Guess what?  The column that was “empty” actually had a single blank character in it.  And here’s a simple quiz:

What does to_number(‘    100   ‘) return?  Answer, 100.
What does to_number(’59′) return?  Answer, 59.
What does to_number(’86 ‘) return?  Answer, 86.
What does to_number(NULL) return? Answer, NULL.
What does to_number(‘ ‘) return (single space inside the quotes)?

I think you could be forgiven if you guessed NULL — after all, it appears that to_number trims both leading and trailing spaces, and if it trims all the spaces, it should come up with NULL — but it doesn’t.  It says “invalid number”.

So, I need to convert the single space to NULL, because that’s what it is.  A simple LRTRIM option on the fields spec for the external table takes care of that — and now I can go back to declaring the columns as NUMBER because that’s what they are.

I do one other thing — I convert their partitioned IOT table into a simple heap table with a primary key index (actually I will create the index after the load is complete).  So far I haven’t gotten a reason why their 9M row table needs to be an IOT or partitioned, so I’ll try the heap one.

Time to load 9M records = 90 seconds.  Time to index 9M records = 150 seconds.  Total time = roughly 4 minutes.  Much better.

Do I think the time savings was due to the extra code? No.  It was probably due to the paritioned IOT.  But I still learned a lot.  Moral of the story?  One we all know and don’t apply enough — check your assumptions before starting to write “Rube Goldberg code”.

I’ll see your measly 6,000 tps and raise you…

Remember the other day when I was so impressed by updating roughly 6,000 rows per second.  What a rube I was.  That’s nothing.

So, Saturday night (I know, I need to get out more), I decided to work on the data loading problem I described in the last post.  We have roughly 60,000,000 rows to load and are required to get the job done in 3-4 hours.  Round up a bit and that’s 15,000 seconds.   Do the math and we need to be able to load about 4,000 rows per second.  Should be pretty easy — heck, if I can do 6,000 rows per second on the big AIX/EMC box, I should be able to do 4,000 rows per second on this Linux box.
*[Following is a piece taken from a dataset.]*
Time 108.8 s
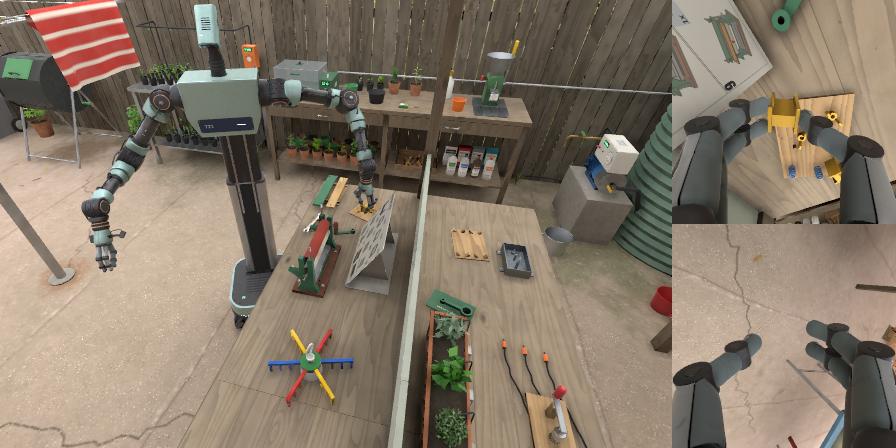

I decided to try external tables for the loading — haven’t had a chance to play with them yet, so why not?  Here’s the documentation link.

So, I create an empty table for my target.  And then I create a 1,000,000 table to use to generate some test data by inserting as selecting 1,000 rows from dba_objects (twice and use a cartesian product to generate 1,000,000 rows).

(At this point, I should have been prepared for the results — but, it was late, I was tired, and I was just focussed on getting to the final step of loading the table.  But, for those of you who want the foreshadowing: the insert as select of 1,000,000 rows from dba_objects took only 8 seconds).

So then I use sqlplus to dump out the 1,000,000 rows to a flat file — took roughly 1 hour (no tuning of sqlplus fetching, forgot to turn termout off, etc..).

At this point it’s 12:30am and I’m really struggling to type commands correctly.  I finally get the external table created and fire up the insert /*+ append */ as select.

Total time to insert the 1,000,000 rows = 5.85 seconds.

I had to rub my eyes a bit to make sure I didn’t make a typo and only insert 100,000 rows.  But, nope — 1,000,000 rows in under 6 seconds.

I almost don’t believe it myself — at the Hotsos conference, Cary Millsap said: “Isn’t Oracle really fast?  Why is it so hard to make it go slow?  How come so many people are good at that?” :-)

So, that’s roughly 170,000 rows per second — or 40X faster than I need it to be.

Looks like we can load 60,000,000 rows in 6 minutes.

Where can I get more of these Linux boxes running 10gR2?